The Israeli Journal of Aquaculture - Bamidgeh 55(4), 2003
The 7th Annual Dan Popper Symposium
CHARACTERIZATION OF TWO MELATONIN GENERATING
SYSTEMS IN SEA BREAM:THE PINEAL GLAND
AND RETINAL AANATS
Bina Zilberman-Peled¹, Benny Ron² and Yoav Gothilf¹*
1 Department of Zoology, George S.Wise Faculty of Sciences, Tel Aviv University, Tel Aviv
2 Israel Oceanographic and Limnological Research Ltd., National Center for Mariculture, P.O.Box 1212, Eilat 88112, Israel
Melatonin is an important component of the vertebrate circadian system.It is produced during
the night at two main sites: the pineal gland and the retina. Pineal-derived melatonin is the
source for circulating melatonin which provides a hormonal signal that regulates circadian and
seasonal physiological rhythms, especially those involving photoperiodicity. Retinal melatonin,
on the other hand, is thought to have a local paracrine function related to photic adaptation. The
rate of melatonin production in the retina and the pineal gland is controlled by the enzymatic
activity of serotonin-N-acetyltransferase (AANAT).
The existence of two AANAT genes, AANAT1 and AANAT2, has been demonstrated in teleost
fish. However, the biological significance of this duality is unknown. Toward answering this question, we compared and characterized the two AANATs in the gilthead sea bream (Sparus aurata).
cDNA encoding the two sea bream AANATs –sbAANAT1 and sbAANAT2 – has been cloned
using PCR amplification. Comparison of their deduced amino acid sequences demonstrate that
they share 66% homology. Northern blot analysis demonstrated that AANAT1 is expressed only
in the retina, while AANAT2 is expressed only in the pineal gland.

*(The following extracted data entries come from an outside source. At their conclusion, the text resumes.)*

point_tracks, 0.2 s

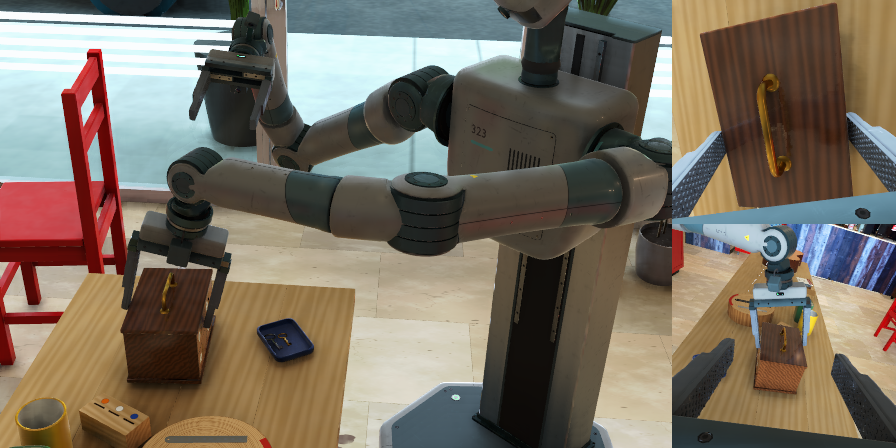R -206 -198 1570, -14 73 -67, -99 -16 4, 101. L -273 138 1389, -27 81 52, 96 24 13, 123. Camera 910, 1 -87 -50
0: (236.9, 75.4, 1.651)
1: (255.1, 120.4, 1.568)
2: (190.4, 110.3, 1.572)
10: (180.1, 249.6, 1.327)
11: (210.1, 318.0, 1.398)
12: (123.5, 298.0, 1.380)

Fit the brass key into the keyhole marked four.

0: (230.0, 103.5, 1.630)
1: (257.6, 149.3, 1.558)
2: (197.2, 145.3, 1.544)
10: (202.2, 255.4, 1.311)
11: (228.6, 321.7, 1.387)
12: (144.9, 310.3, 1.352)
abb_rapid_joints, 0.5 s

To characterize the enzyme kinetics of the two AANATs, we prepared two recombinant proteins
by isolating the full length of the AANAT1 and AANAT2 cDNAs and cloned their open reading
frames into a prokaryotic expression vector. The two recombinant proteins were purified and
their activity were characterized using a colorimetric assay.
The enzymes demonstrated different activity characteristics, including optimal pH, molarity
and temperature. Substrate specificity was determined by incubating the sbAANATs with a variety
of substrates. We found that while sbAANAT2 preferentially acetylates indoleethylamines
(especially serotonin, the precursor of melatonin), AANAT1 acetylates a variety of arylalay-lamines.
Given the differences in the temporal expression pattern and the substrate preferences of the
two AANATs, we hypothesize that a gene duplication event results in the formation of two somewhat
different systems: AANAT2, expressed in the pineal gland,i s exclusively involved in melatonin production
whereas AANAT1, expressed in the retina, may be involved in other biological processes.